Officials at the hospital say this lack of financial indiscipline in the past has put them in a position where they cannot bargain with the suppliers. A financial officer of the director’s rank has been deputed to the hospital recently by the state government to review the financial practices, they say.

According to hospital authorities, 400 small organisations together owe the hospital a sum of `30 crore. “But, they are regular payers. The dues are from organisations like Singareni Collieries, BSNL, postal department and Arogya Bhadrata. However, the dues have not affected the running of the hospital. It is  major defaulters like the Central Government Health Scheme, Arogyasri Healthcare Trust and APSRTC _ which together owe Rs 30 crore _ that is crippling the institute,” explains Dr L Narendranath, director NIMS.

According to him, the APSRTC has promised to make a part payment in the coming days and that the state government is trying to take up the issue of CGHS with the central government.

“Unless they make a major payment to clear the dues, we cannot do anything,” he says helplessly. While the state government is trying to initiate the discussion with the centre, APSRTC which is one of the biggest defaulters to the hospital, promises to pay back.

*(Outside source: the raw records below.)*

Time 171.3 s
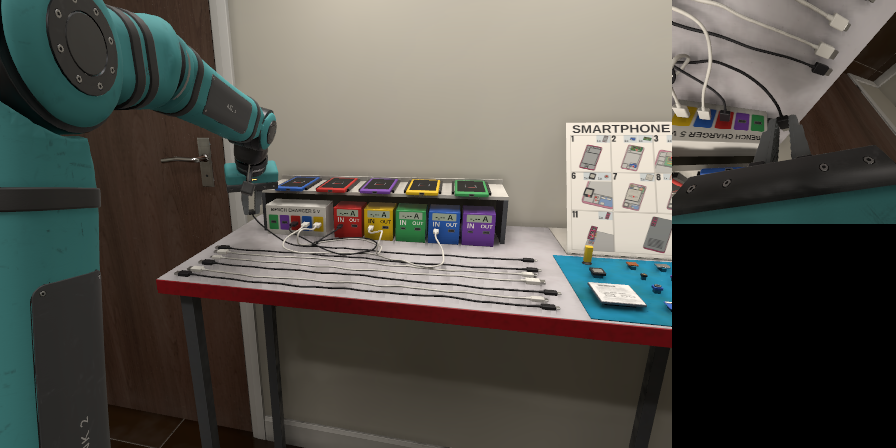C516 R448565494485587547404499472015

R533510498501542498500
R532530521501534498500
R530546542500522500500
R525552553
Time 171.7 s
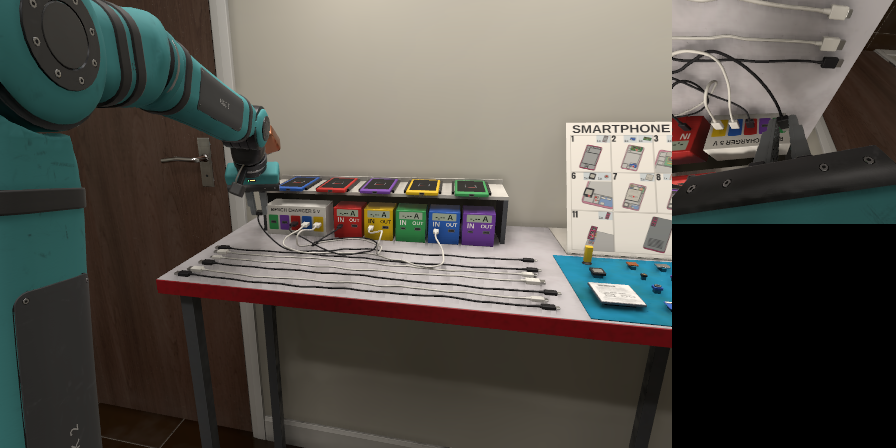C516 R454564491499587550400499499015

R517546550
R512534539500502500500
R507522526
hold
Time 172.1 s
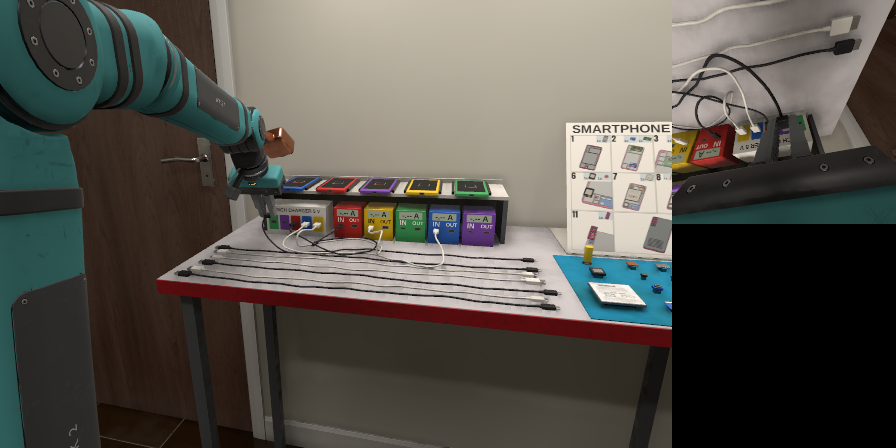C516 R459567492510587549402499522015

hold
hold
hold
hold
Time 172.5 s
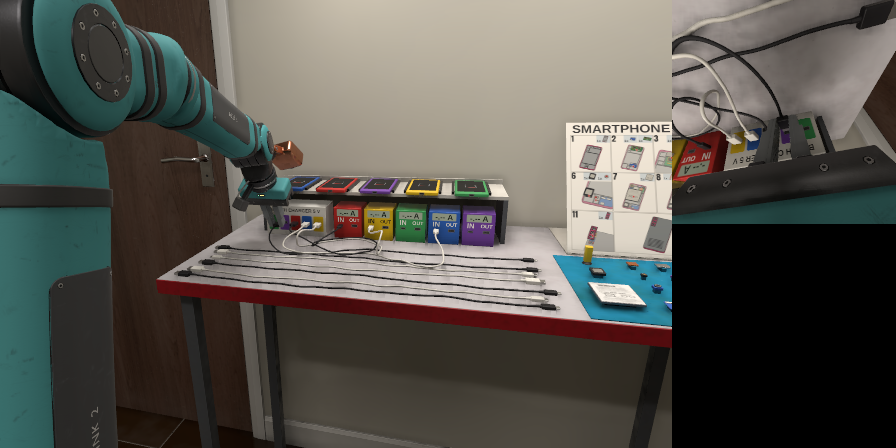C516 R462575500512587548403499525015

“As of now, we owe to around 50 hospitals. We are making payments on day-to-day basis. Other than that, to make huge payments will be difficult for us. We have written to the government to help us out,” says M Ravinder, executive director (medical), APSRTC.

The hospital is learnt to be losing about Rs 1.60 lakh per patient under Arogyasri scheme. “The government reimburses corporate hospitals first and we are always the least priority,” Nims officials say.